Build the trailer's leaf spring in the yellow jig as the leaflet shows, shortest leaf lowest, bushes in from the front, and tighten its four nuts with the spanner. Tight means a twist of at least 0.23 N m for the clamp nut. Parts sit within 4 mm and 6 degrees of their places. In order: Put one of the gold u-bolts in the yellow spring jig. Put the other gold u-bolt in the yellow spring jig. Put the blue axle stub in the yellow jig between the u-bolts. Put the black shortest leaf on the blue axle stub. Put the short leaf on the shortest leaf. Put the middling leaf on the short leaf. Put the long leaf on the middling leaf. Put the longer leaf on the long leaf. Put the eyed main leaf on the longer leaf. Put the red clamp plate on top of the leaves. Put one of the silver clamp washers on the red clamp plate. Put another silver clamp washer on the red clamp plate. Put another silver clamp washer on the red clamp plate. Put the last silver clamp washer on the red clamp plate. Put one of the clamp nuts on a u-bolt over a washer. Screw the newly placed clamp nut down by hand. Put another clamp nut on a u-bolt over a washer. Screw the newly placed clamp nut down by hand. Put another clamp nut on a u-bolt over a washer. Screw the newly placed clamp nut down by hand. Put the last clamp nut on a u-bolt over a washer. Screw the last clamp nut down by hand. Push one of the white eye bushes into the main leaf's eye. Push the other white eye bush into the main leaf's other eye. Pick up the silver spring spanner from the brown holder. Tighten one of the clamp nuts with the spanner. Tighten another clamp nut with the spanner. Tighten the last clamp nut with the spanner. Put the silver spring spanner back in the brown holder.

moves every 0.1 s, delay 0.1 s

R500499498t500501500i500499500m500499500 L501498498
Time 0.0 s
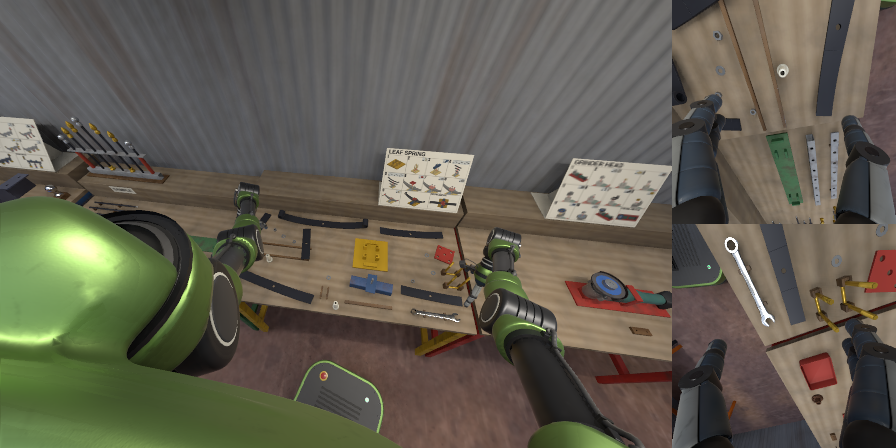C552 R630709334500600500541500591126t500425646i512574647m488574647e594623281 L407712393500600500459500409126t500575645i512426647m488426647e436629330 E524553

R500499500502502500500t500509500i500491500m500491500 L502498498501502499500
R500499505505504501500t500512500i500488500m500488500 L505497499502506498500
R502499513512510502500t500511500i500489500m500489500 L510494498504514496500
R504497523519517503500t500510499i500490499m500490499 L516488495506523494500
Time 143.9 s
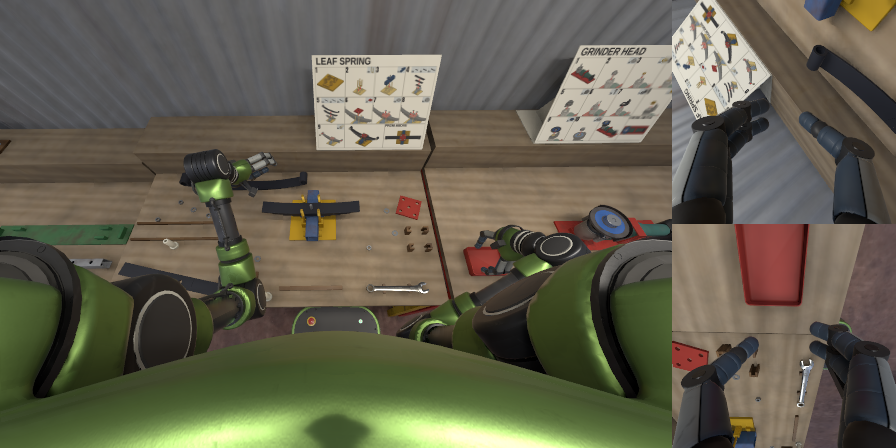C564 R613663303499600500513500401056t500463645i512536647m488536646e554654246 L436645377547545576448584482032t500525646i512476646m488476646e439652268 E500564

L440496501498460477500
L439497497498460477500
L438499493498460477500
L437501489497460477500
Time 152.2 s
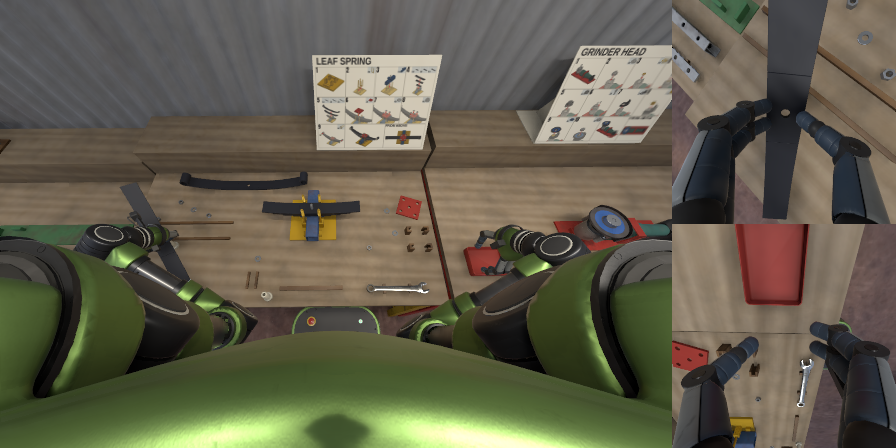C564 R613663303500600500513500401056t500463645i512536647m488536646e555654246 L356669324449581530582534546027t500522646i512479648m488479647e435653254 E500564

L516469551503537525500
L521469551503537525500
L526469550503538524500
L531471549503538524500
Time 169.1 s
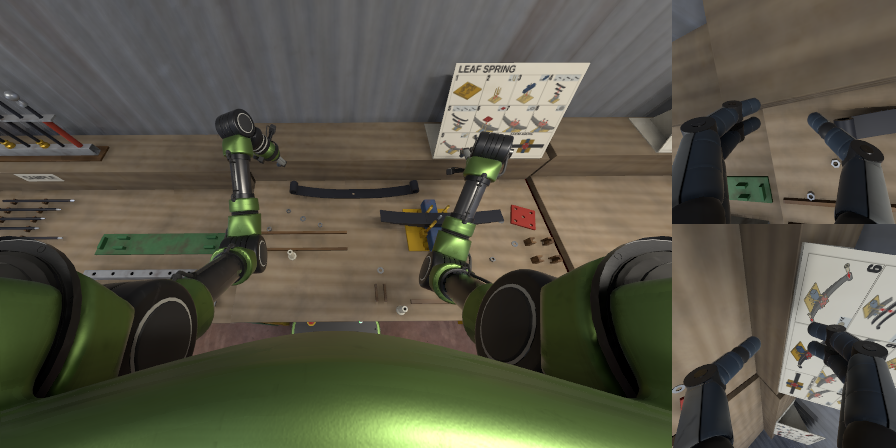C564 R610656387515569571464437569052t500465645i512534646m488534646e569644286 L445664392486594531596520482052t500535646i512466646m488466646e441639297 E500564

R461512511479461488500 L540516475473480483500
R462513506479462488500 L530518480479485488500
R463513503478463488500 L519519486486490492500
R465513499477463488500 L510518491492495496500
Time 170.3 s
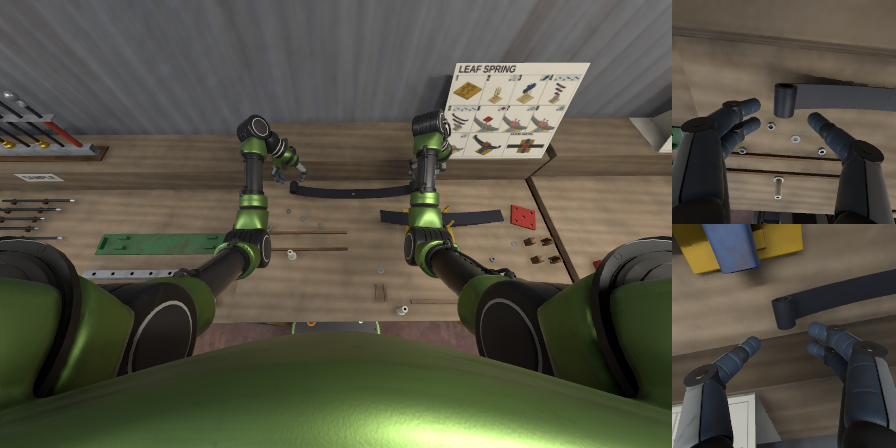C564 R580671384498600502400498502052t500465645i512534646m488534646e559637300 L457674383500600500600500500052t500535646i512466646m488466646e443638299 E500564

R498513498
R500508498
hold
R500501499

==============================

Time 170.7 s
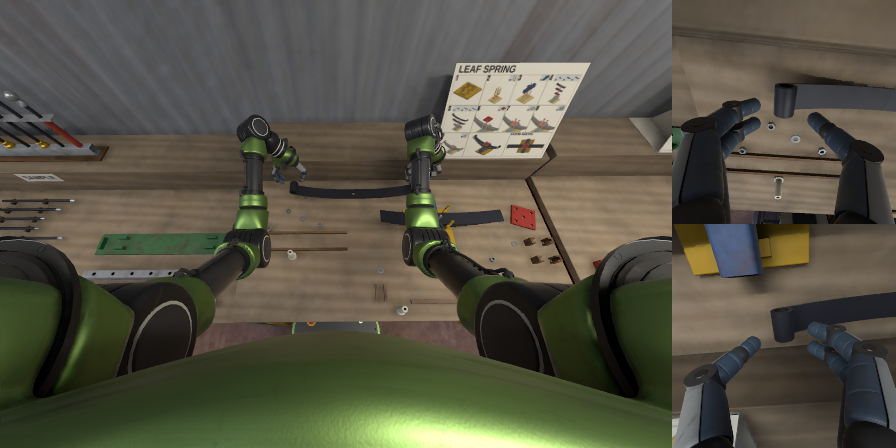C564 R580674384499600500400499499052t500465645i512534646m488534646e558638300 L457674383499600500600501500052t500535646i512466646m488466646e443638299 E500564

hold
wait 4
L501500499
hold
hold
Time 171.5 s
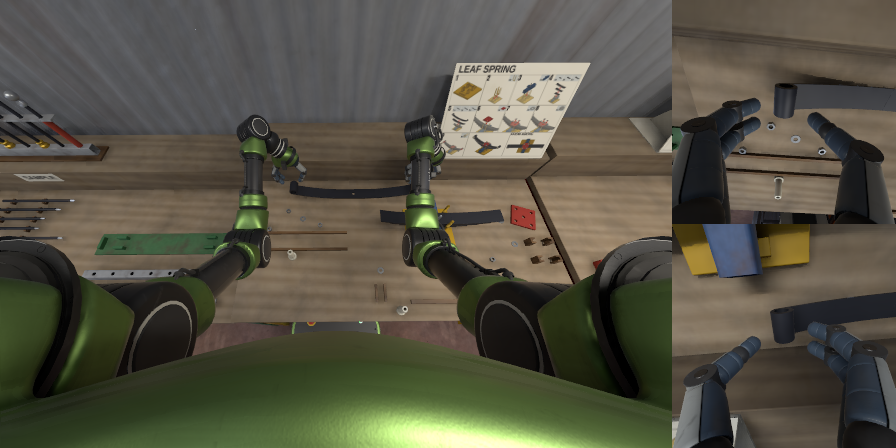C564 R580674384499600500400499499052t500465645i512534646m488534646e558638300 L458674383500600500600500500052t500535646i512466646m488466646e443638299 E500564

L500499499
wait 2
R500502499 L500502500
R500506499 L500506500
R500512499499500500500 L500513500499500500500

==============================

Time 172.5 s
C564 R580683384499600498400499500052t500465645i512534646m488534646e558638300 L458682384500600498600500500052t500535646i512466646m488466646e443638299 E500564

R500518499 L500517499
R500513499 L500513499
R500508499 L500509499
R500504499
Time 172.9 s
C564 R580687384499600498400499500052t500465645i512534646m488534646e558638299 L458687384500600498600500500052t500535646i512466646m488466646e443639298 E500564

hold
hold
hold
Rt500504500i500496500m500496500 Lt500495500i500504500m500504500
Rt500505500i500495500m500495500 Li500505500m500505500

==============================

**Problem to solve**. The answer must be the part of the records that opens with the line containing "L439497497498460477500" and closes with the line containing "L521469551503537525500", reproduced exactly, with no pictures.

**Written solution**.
L439497497498460477500
L438499493498460477500
L437501489497460477500
Time 152.2 s
C564 R613663303500600500513500401056t500463645i512536647m488536646e555654246 L356669324449581530582534546027t500522646i512479648m488479647e435653254 E500564

L516469551503537525500
L521469551503537525500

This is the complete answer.